Après le retour de 26 oeuvres des trésors royaux d'Abomey, le Bénin devient un modèle dans les processus de restitution

Arrivée de la caisse contenant le trône appartenant au roi Ghézo.
L'arrivée de la caisse contenant le trône appartenant au roi Ghézo a été un des moments forts de la journée de mercrediImage : Séraphin Zounyekpe

C'est une semaine marquée par un événement sans précédent qui touche à sa fin au Bénin. Mercredi, (10.11) Cotonou a fêté le retour définitif sur leur terre d'origine des 26 œuvres d'art des trésors royaux d'Abomey restituées par la France. Après la fête, le Bénin fait face au défi du travail à mener avec ces oeuvres. Cette semaine des universitaires du pays se sont d'ailleurs penchés sur la question, avec Bénédicte Savoy et Felwine Sarr, co-auteurs du rapport sur la restitution du patrimoine africain commandé par la présidence française en 2018.

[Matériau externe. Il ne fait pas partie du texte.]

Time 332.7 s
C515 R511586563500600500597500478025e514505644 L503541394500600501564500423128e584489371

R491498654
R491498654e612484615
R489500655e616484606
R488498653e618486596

"Des résistances ont sauté"

Car après ces resitutions, les regards sont et seront de plus en plus tournés vers le Bénin. Bénédicte Savoy pense même que cet événement changera à l'avenir totalement la diplomatie mondiale. L'historienne française se dit persuadée de la fin des résistances auxquelles on était habitué depuis les indépendances. "Ces résistances ont sauté, les verrous psychologiques ont sauté, les opinions publiques en Europe en particulier la jeunesse supporte de moins en moins l'idée d'avoir un privilège culturel d'accès à ces patrimoines, tandis que leurs homologues d'Afrique n'ont pas accès à ce patrimoine pour des raisons de visas, pour des raisons économiques", assure-t-elle. "Cette nouvelle justice patrimoniale s'est engagée aujourd'hui, je suis persuadée que les restitutions seront une chose tout à fait naturelle, paisible au 21è siècle, et que l'acte fondateur de cette entrée dans une ère nouvelle a été posé ici à Cotonou." 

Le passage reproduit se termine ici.